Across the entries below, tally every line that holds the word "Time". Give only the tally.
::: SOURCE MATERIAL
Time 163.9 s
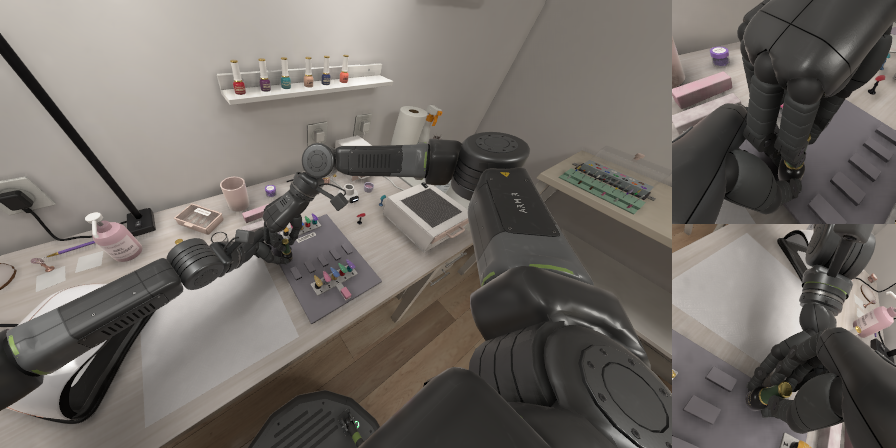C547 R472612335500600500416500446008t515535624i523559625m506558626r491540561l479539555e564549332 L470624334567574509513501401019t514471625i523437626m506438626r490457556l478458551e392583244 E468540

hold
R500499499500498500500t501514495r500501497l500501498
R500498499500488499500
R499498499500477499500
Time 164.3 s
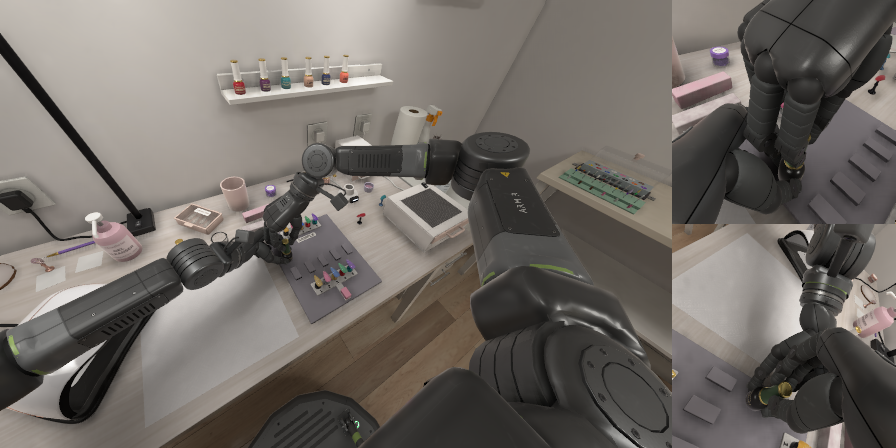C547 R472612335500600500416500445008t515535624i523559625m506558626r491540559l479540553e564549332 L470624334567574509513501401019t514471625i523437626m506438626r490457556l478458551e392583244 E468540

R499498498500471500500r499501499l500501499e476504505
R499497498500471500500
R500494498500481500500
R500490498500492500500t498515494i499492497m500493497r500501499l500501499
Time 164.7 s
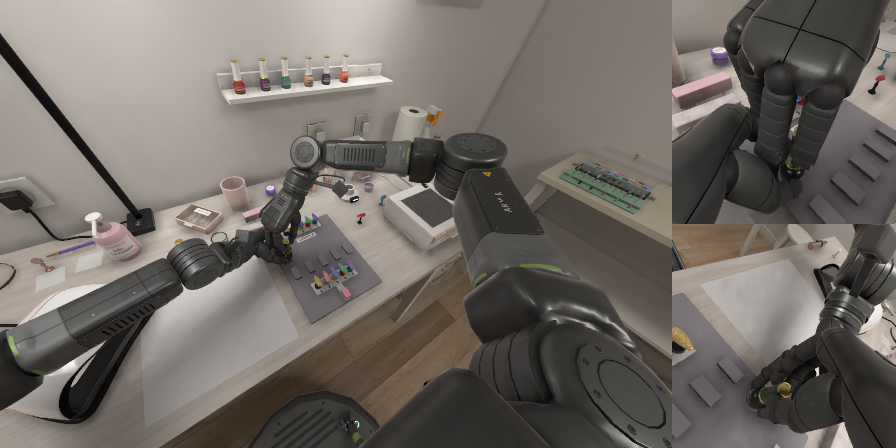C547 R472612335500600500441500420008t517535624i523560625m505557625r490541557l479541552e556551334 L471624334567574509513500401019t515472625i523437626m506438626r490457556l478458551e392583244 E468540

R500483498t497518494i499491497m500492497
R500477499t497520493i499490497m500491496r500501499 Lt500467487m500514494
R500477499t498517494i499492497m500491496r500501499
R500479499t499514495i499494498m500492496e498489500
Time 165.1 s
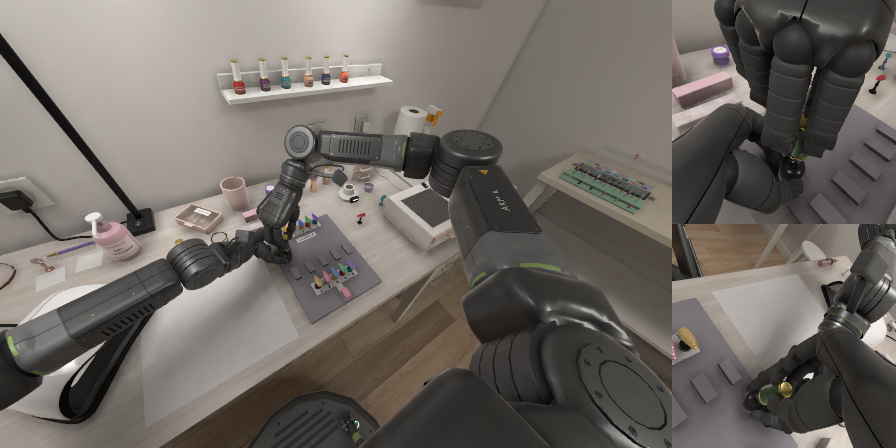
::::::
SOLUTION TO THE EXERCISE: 4